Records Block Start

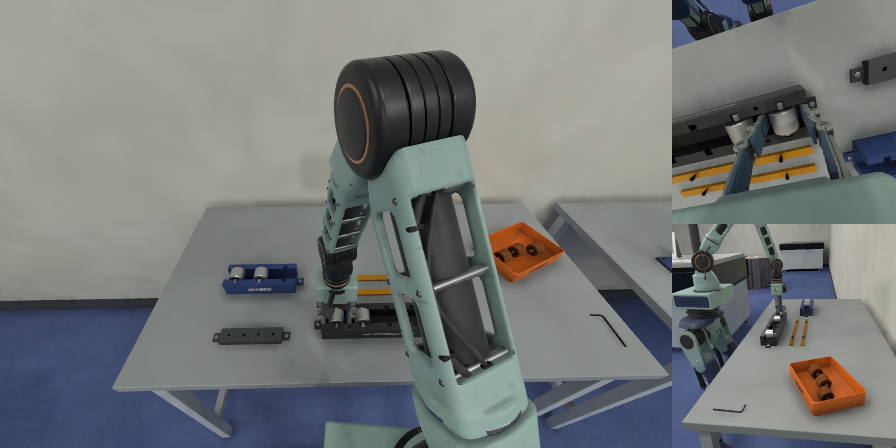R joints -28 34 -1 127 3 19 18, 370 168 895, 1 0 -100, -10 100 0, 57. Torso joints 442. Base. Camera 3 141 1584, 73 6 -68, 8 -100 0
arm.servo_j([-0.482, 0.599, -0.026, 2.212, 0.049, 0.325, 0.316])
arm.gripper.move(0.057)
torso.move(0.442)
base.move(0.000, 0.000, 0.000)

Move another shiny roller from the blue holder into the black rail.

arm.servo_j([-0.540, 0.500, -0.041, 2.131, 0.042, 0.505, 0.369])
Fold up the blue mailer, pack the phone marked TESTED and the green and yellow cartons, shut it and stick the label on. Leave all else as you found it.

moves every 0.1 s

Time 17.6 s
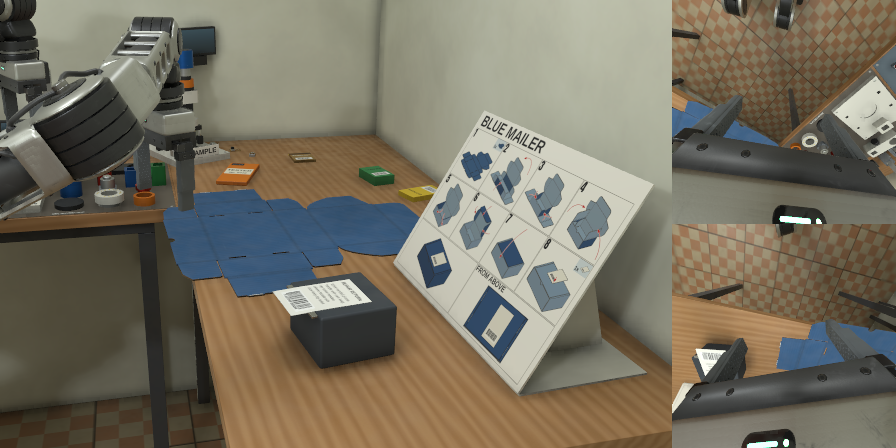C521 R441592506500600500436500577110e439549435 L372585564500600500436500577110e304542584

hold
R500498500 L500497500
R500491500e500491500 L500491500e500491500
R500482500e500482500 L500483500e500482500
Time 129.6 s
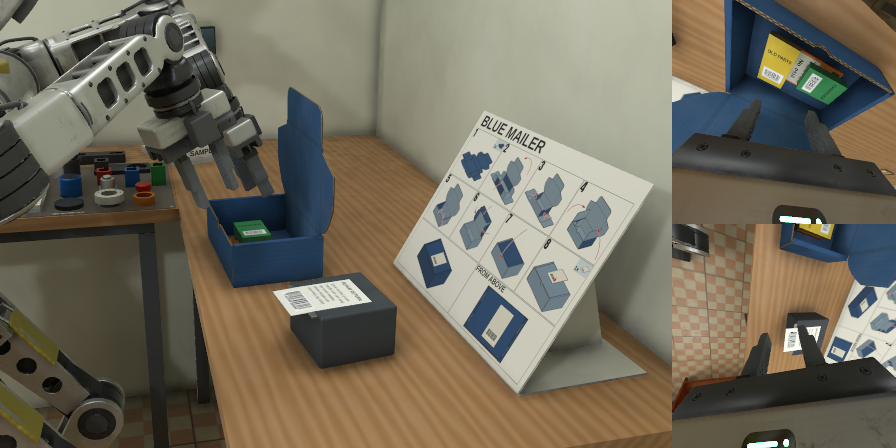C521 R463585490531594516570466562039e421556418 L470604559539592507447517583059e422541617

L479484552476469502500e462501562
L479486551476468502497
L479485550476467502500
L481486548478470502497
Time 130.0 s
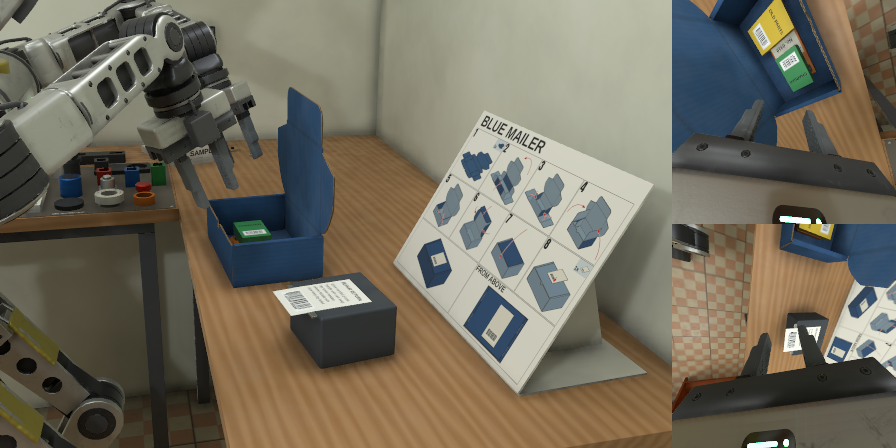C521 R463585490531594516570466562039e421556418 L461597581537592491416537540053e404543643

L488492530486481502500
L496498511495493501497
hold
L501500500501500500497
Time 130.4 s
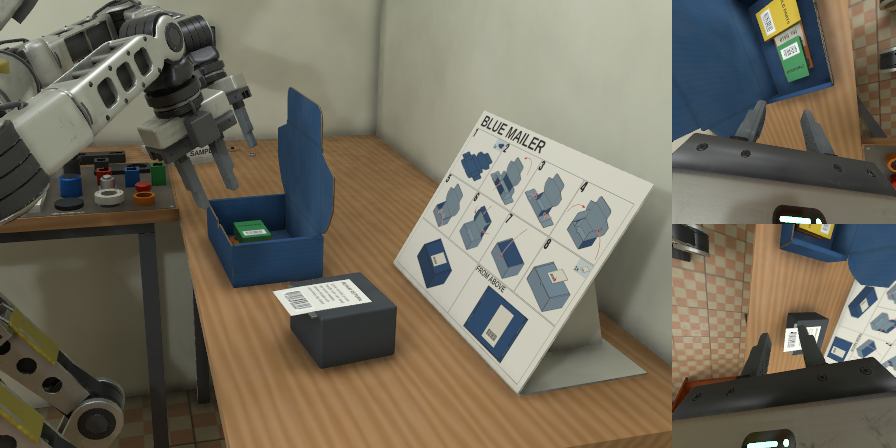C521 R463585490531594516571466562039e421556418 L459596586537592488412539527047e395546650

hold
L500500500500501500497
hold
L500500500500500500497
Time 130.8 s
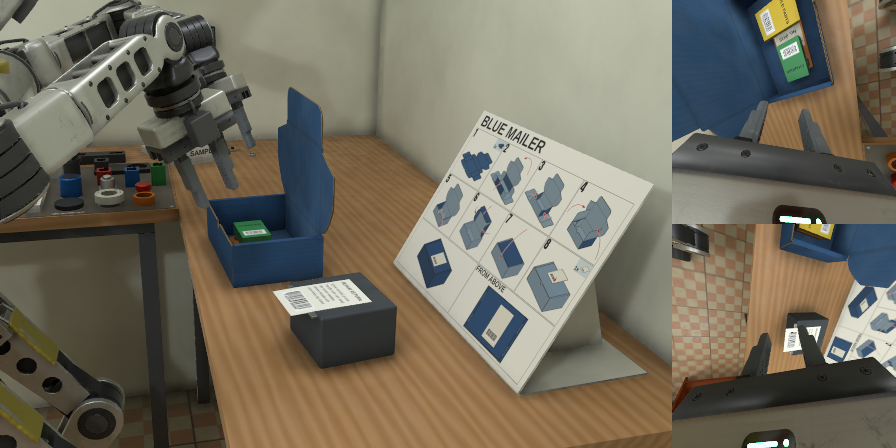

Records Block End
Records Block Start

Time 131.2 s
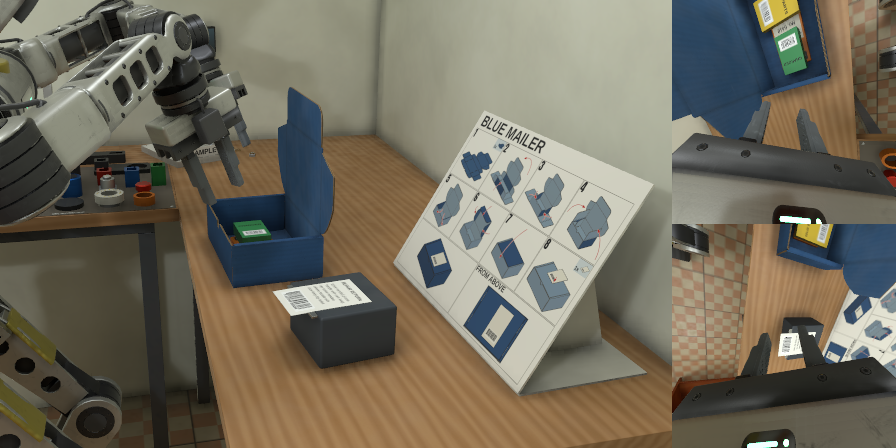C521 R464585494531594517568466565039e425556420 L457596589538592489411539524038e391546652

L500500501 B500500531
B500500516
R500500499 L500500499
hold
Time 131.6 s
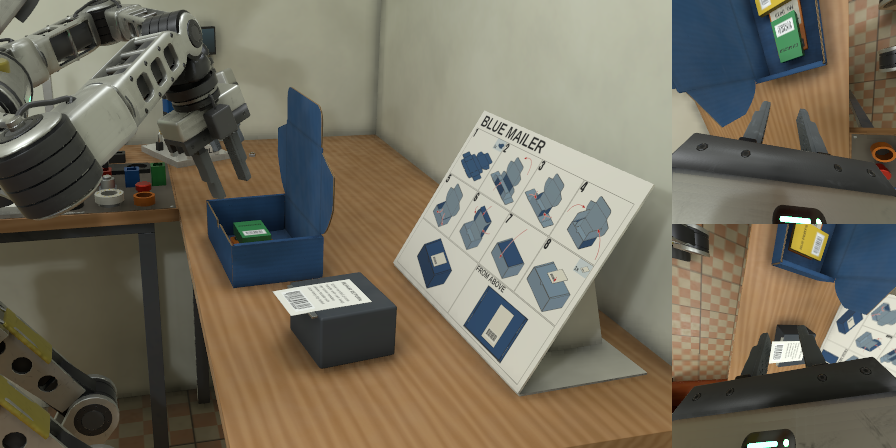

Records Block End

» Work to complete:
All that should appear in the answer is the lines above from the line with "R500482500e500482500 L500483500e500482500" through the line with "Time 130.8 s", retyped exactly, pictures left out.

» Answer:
R500482500e500482500 L500483500e500482500
Time 129.6 s
C521 R463585490531594516570466562039e421556418 L470604559539592507447517583059e422541617

L479484552476469502500e462501562
L479486551476468502497
L479485550476467502500
L481486548478470502497
Time 130.0 s
C521 R463585490531594516570466562039e421556418 L461597581537592491416537540053e404543643

L488492530486481502500
L496498511495493501497
hold
L501500500501500500497
Time 130.4 s
C521 R463585490531594516571466562039e421556418 L459596586537592488412539527047e395546650

hold
L500500500500501500497
hold
L500500500500500500497
Time 130.8 s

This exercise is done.